WP4: Food-box schemes: convenience and sustainability.
Research questions
- In what ways are food-box schemes part of families’ everyday food habits?
- To what extent is the food in box schemes understood as sustainable?
- How are different types of food knowledge used in these families’ food practices?
- How are different practical moralities about sustainability, health and convenience negotiated in relation to culturally-approved notions of ‘proper’ food provisioning, cooking and eating?
WP4 focuses on the food habits and understandings of Danish households who subscribe to food-box schemes that attempt to combine ‘convenience’ with sustainability measures such as organic and/or local products with less transport, packaging and food waste.
In Denmark, the inclusion of convenience foods has become a ‘normal’ part of household provisioning. At the same time, ‘convenience’ foods are morally contested due to their poor health connotations and their contrast with normative ideas of ‘proper’ family meals consisting of home-made food. Different genres of food knowledge in media texts (public information, entertainment, commercial marketing and consumers’ own use of new social media) frame ‘convenience’ food in different ways, contributing to its compound character and potential for being linked with sustainability.

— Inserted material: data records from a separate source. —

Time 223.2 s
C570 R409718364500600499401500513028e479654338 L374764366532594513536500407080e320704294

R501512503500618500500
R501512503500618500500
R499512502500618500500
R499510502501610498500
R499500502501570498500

Combining interviews, focus groups, participant observation and media reception analysis, WP4 will study families who subscribe to one of two food box-schemes: Ret Nemt (Fairly Easy)] and Årstiderne (The Seasons). WP4 will draw cross-national comparisons with the consumer knowledges and practices around sustainability and ‘convenience’ in the other work packages as well as comparing public campaigns and marketing materials from current health and environment-related food issues.